Yesterday, the House of Representatives passed a bill by Lawton Representative and former teacher Ann Coody that would give special education teachers two opportunities for raises. 

Unfortunately, not all special education teachers will receive the benefits. There is more turnover for those teaching autistic, emotionally disturbed, and profoundly disabled children. So, the bill would only affect teachers with those students.  That's simply because there isn't enough money to go around.

Mary Couger could retire, but there are two reasons she can't bring herself to do it just yet.

"Everyday, I get something new from a child and watch them grow in just little bitty increments," Couger said.

Her classroom at Lawton's MacArthur Middle School is a perfect mix of learning, love, and laughter for her autistic students. Behind her smiling face is a real concern, though. Along with it, another reason she doesn't want to call it quits.

"There's a large turnover, I think," Couger said. "I think they become frustrated."

Representative Ann Coody agrees. That is why she authored the bill that would allow for a 5% pay raise.

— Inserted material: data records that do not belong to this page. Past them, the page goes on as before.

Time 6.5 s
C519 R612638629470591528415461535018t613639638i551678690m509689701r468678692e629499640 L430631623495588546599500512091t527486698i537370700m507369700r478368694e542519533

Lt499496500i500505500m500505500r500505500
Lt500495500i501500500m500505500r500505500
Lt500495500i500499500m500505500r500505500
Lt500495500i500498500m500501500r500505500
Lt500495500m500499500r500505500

What does this mean to our teachers in real dollars? If a teacher makes $32,000 per year, this 5% increase would give them $1,600 extra dollars in their pockets. It's not a lot, but Coody hopes that it will show enough appreciation and be enough of a reward to get teachers to go into and stay in this important line of work.

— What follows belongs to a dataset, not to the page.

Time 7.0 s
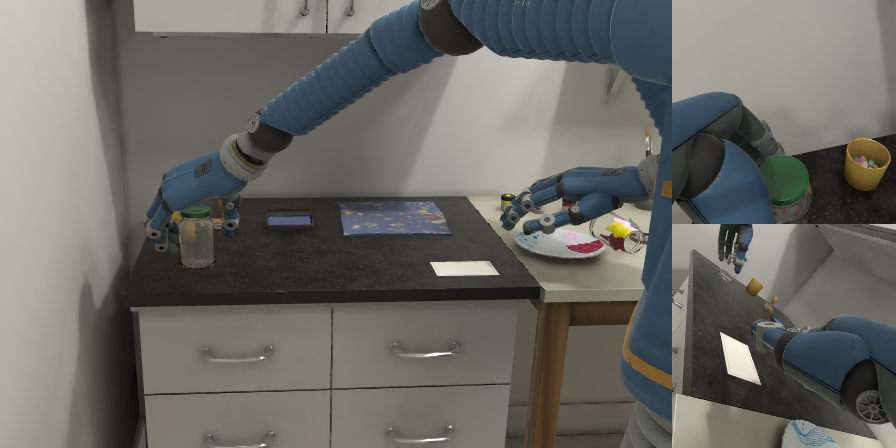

"Special needs children need specially trained teachers to teach them in the way they can best learn," Coody said.

Couger was all smiles when we talked about the bill, but it wasn't for selfish reasons.

"I want to make sure there is someone there for the students coming up in the next 5-10 years," Couger said, "And there's somebody that's going to stay there, learn the process, get familiar with it and be good at it."

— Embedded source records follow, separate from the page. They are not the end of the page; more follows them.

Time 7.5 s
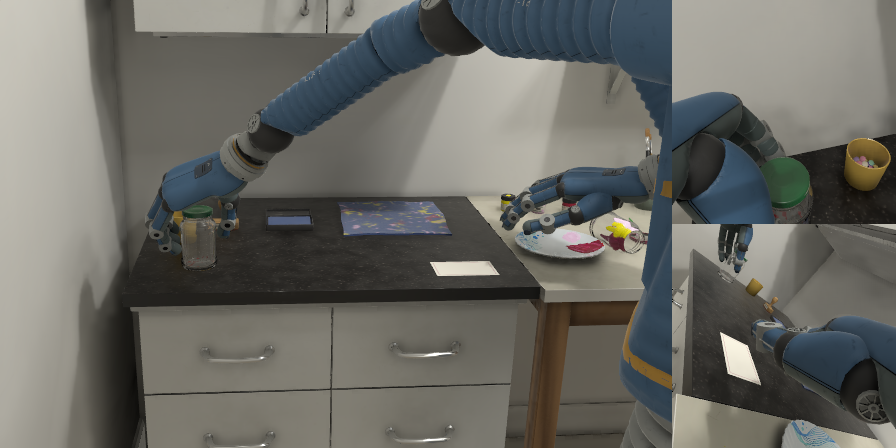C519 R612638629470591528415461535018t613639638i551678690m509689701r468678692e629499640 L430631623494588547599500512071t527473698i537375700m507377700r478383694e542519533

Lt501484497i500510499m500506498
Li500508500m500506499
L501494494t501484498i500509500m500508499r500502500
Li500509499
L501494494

Under the bill, this special group of teachers would indeed be rewarded for doing just that. A teacher would get another 5% increase for longevity or staying in the same district for 5 years in a row. While that may seem unnecessary, Couger said these students benefit from having the same teacher day in and day out.

"You don't have to stop and think every time something happens," Couger said. "You can just step in and start reacting to it and interacting with it."

This bill actually calls for a 10% raise for this special group of teachers, but after some digging, I found out that number includes the 5% that all special education teachers in Oklahoma already make above what the regular classroom teacher makes. So in all reality, it would only be a 5% raise.

The bill would also allow a regular teacher to do a 150-hour study in special education for a provisional certificate. It would be good for a year, with opportunities available to renew.